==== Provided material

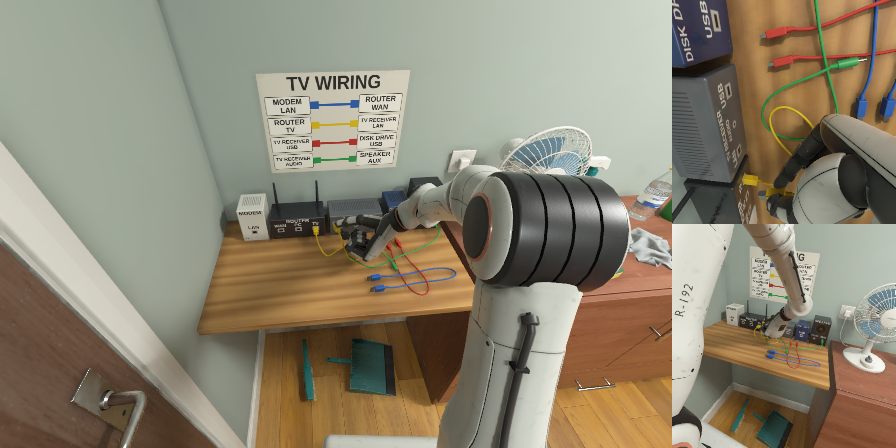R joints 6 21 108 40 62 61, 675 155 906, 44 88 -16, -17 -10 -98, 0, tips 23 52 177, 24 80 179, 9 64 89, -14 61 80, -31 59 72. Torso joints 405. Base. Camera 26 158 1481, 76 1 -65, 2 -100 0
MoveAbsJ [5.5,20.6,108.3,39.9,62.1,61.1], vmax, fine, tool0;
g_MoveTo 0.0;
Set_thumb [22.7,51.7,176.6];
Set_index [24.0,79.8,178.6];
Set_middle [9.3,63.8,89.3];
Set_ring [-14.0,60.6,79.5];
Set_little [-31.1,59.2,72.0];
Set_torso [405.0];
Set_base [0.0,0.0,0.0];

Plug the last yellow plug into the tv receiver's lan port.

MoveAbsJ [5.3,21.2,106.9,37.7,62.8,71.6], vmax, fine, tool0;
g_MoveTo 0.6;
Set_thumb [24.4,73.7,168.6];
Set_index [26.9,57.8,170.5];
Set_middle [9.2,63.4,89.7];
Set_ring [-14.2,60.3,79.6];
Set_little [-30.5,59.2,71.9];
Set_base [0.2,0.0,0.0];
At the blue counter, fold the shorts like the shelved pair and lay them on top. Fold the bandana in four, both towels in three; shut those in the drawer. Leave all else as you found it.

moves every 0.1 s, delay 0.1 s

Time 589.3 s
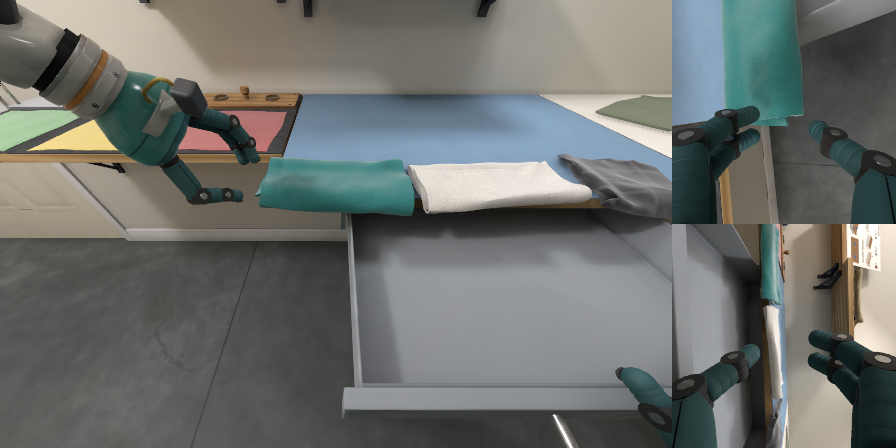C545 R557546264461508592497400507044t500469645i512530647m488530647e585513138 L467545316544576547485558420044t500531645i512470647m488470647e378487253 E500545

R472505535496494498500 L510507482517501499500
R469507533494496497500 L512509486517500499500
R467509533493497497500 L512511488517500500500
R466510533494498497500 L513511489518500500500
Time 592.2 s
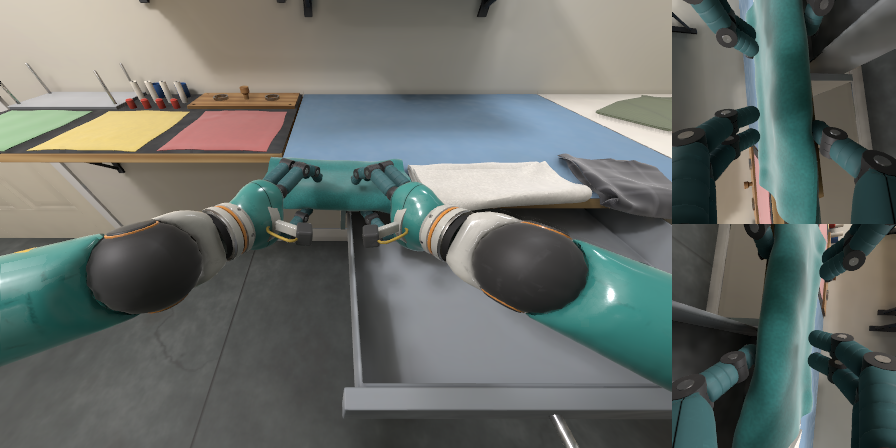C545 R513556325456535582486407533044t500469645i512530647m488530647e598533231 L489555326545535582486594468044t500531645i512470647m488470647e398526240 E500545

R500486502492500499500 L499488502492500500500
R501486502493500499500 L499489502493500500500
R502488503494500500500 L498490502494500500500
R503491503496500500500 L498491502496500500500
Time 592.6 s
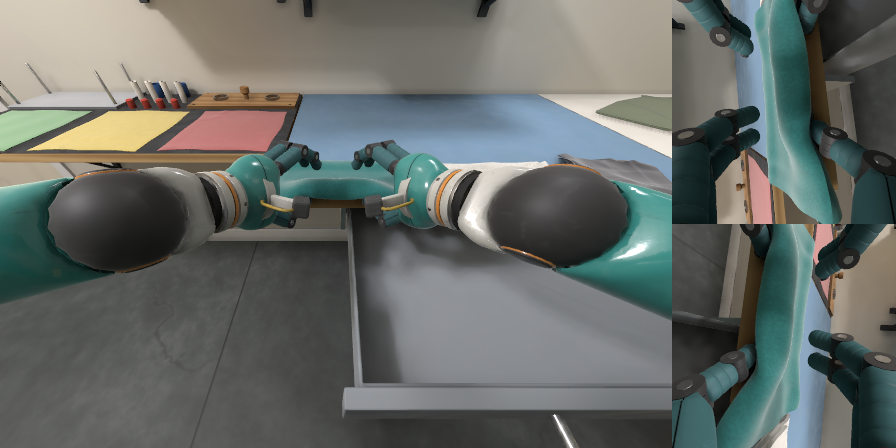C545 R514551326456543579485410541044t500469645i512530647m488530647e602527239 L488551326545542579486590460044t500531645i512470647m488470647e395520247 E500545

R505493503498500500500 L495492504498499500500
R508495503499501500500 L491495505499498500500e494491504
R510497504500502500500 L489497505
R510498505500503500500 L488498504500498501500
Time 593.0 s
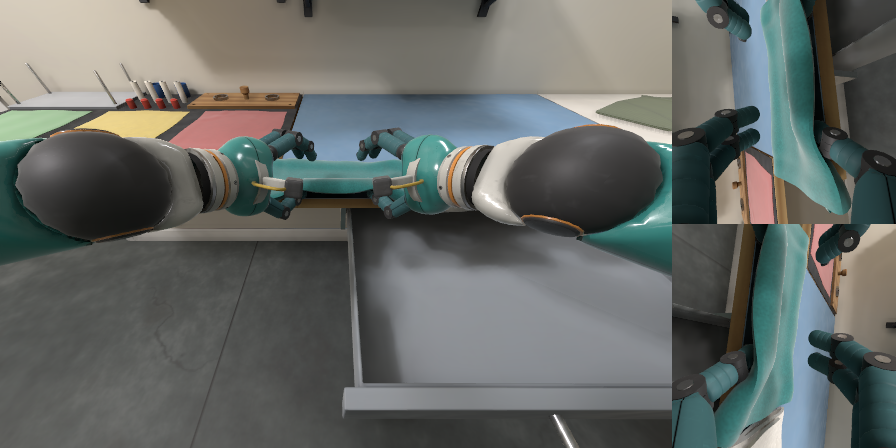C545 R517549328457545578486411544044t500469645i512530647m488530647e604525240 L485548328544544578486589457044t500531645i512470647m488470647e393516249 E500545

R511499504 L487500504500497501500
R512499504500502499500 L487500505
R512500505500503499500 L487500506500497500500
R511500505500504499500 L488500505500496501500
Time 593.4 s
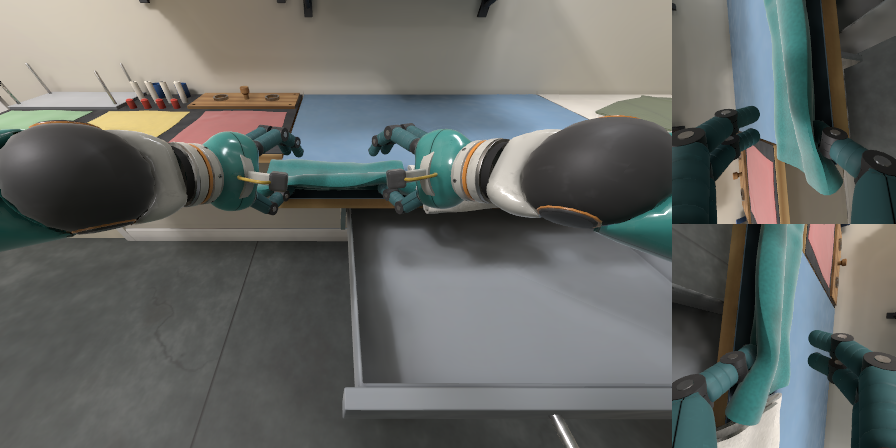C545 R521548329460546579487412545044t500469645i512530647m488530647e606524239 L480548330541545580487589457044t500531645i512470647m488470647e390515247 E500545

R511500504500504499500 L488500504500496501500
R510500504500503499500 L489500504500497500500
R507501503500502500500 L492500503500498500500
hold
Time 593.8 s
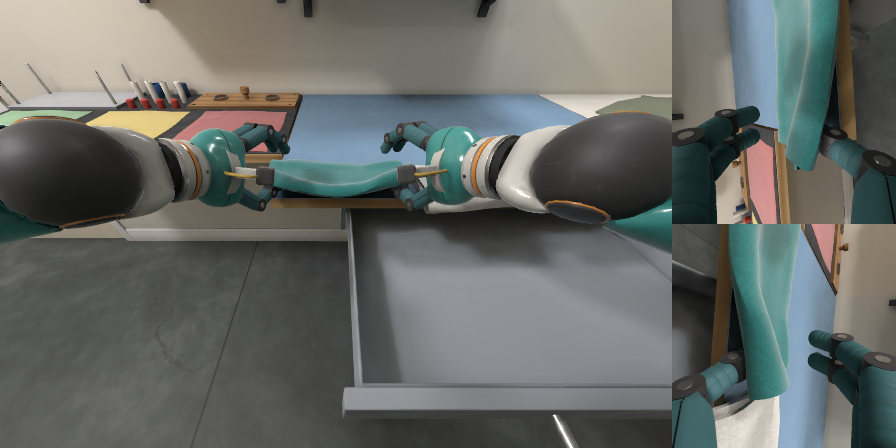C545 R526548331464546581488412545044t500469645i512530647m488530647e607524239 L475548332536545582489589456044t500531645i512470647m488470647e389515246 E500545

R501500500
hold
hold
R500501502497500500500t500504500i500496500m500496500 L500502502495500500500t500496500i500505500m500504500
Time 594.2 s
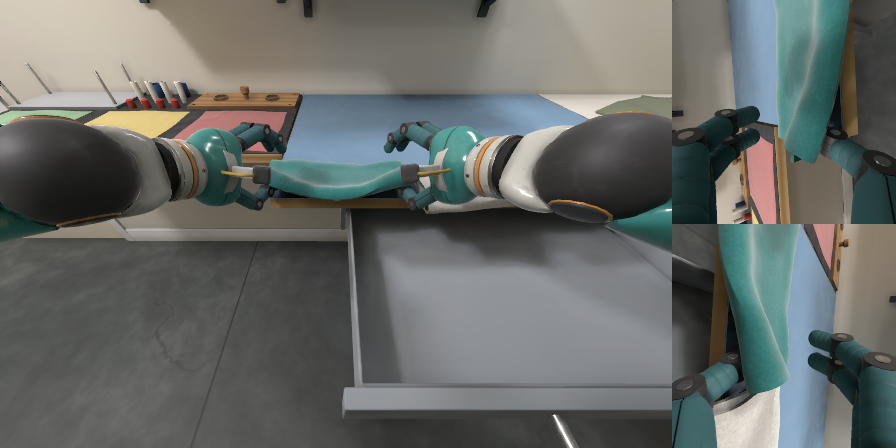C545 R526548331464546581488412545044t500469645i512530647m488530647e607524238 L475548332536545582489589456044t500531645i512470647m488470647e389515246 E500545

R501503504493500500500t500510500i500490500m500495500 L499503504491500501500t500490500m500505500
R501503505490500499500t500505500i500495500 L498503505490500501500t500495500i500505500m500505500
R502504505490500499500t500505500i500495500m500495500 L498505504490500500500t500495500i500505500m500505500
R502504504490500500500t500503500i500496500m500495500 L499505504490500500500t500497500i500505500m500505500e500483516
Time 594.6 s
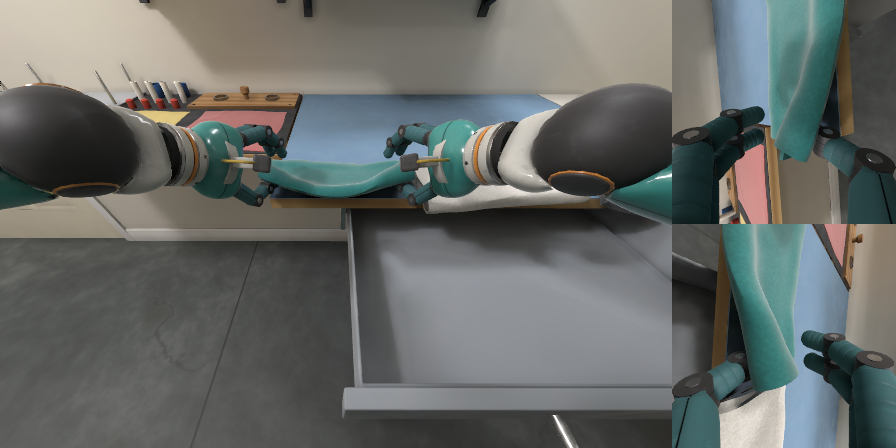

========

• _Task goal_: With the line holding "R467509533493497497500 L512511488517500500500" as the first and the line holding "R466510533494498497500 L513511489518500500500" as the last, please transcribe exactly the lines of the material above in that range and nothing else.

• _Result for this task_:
R467509533493497497500 L512511488517500500500
R466510533494498497500 L513511489518500500500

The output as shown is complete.